Sporda gelişmiş ve seviyesi yükselmiş bir performansın arkasında anksiyetenin iyileştirilmesi gerçeği, bizi bu teknik hakkında sizi detaylı bilgilendirme amacına yöneltti. İstedik ki, EFT çalışmalarının değiştirip dönüştürücü gücünden tüm spor camiası olarak faydalanın.
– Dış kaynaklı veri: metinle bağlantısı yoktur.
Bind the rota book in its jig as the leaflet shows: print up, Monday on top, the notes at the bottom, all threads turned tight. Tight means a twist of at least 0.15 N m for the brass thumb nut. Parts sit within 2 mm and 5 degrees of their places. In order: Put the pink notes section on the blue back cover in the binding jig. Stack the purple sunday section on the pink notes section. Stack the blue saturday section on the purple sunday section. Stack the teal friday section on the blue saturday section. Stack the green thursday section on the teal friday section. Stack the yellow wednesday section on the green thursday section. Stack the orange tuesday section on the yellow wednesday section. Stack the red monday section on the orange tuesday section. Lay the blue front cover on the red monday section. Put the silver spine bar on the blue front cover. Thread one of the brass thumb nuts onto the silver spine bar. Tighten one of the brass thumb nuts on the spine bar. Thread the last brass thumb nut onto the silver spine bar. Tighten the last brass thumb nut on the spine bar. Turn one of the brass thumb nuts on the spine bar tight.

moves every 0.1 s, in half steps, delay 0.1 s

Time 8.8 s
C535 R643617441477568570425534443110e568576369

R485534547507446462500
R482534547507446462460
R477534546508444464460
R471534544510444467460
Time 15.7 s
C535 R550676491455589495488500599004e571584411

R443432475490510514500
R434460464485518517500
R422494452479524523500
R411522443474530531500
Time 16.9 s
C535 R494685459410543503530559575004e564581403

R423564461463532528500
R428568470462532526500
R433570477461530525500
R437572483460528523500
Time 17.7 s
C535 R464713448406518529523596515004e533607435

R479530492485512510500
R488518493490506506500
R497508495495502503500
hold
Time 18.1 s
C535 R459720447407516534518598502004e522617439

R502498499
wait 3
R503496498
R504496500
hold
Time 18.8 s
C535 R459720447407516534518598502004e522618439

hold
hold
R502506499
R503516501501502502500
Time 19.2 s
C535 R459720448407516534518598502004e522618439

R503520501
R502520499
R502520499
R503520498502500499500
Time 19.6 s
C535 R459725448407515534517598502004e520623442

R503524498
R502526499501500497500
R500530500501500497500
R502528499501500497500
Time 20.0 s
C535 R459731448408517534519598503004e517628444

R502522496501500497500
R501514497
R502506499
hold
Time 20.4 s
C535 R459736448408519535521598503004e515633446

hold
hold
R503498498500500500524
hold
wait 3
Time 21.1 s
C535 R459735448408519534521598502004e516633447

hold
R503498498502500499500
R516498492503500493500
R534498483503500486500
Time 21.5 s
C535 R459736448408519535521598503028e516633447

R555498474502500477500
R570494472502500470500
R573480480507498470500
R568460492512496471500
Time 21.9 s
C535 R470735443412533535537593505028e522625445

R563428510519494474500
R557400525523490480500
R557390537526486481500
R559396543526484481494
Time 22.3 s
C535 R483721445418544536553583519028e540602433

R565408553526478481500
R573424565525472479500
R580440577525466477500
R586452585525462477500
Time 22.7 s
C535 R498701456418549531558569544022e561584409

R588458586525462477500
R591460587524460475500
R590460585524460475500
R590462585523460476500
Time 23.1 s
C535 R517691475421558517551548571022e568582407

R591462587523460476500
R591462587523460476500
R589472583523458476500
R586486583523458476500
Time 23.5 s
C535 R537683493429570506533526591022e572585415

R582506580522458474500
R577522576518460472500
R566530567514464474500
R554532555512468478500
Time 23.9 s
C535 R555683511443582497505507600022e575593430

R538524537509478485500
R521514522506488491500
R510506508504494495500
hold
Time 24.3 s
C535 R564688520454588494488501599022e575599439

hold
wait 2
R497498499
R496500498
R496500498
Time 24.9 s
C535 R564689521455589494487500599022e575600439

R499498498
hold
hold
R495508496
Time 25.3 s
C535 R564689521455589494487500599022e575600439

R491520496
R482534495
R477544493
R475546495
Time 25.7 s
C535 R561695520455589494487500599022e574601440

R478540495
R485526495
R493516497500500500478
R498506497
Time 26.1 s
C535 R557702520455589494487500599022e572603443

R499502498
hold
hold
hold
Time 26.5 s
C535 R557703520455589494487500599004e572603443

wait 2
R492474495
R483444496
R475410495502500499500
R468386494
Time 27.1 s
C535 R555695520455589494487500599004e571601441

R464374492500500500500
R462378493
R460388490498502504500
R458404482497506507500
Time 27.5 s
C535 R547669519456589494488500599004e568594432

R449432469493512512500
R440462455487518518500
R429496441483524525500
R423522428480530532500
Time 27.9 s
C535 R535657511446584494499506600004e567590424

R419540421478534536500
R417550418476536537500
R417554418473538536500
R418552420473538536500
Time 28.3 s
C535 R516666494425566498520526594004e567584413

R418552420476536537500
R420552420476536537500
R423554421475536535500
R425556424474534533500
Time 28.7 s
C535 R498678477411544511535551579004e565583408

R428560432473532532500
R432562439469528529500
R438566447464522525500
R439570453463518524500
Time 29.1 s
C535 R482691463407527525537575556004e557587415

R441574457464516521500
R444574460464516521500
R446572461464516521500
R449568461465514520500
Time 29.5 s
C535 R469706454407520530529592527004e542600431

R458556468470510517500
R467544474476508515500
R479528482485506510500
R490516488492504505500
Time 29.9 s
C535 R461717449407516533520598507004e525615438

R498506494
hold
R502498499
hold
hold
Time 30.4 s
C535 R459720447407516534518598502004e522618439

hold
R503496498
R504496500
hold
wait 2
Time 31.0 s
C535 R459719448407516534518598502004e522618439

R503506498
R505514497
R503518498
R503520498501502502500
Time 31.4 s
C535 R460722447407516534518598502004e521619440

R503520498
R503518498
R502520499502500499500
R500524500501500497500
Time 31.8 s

Spor dünyasının aktörlerine yeni bir içgörü kazandırmayı öngören bu kitabın hedef kitlesi; okullarda, sahalarda, salonlarda ter döken profesyonel sporcular ile onların performanslarını üst düzeye çıkarmaya çalışan teknik heyetler ve onları yöneten idari birimler olacaktır.

Kitabımız 4 bölümden oluşmaktadır. İlk bölümünde; stresi tanımanıza ve bedeninizde olanları anlamanıza yarayan bilgileri, ikinci bölümde; genç sporcu çocuklar ile profesyonel sporcuların karşılaştıkları yoğun stres yaratan ortamlarını, üçüncü bölümde; stres seviyenizin azalmasına ve stres seviyenizi kontrol altında tutabilmenize destek olacak bazı yolları, son bölümde ise kısa süreli çözümler yerine, uzun süren yapıcı-değişim dönüşüm yaratıcı-stres seviyesini dengede tutucu, teknikler ve yöntemler sunulmaktadır.

Sonuç olarak bu kitap, yoğun stres altında olduğunu anlamayanlara bedensel farkındalık kazandırmaya, doğru ve kaliteli nefes almayı verilen tekniklerle öğrenerek fiziksel-zihinsel-duygusal farkındalığı artırmaya, bazı nefes egzersizleri ile stres seviyenizi yükselten olumsuz duygulardan kısa zamanda kurtulmaya, EFT (duygusal/zihinsel özgürlük) tekniğini öğrenerek, başarınızı gölgeleyen ve üst seviyede bir performans sergilemenizin önündeki travmalarınız dahil zihinsel/ fiziksel ve ruhsal blokajlardan kurtulmanıza destek olacaktır.

Bu kitap, sadece yoğun stres altında oyun sergileyen sporcular ve onları hazırlayanlar için değil, aynı zamanda stres seviyesini kontrol altına alamayan diğer herkes için de yararlı olacak bir kaynak niteliğindedir.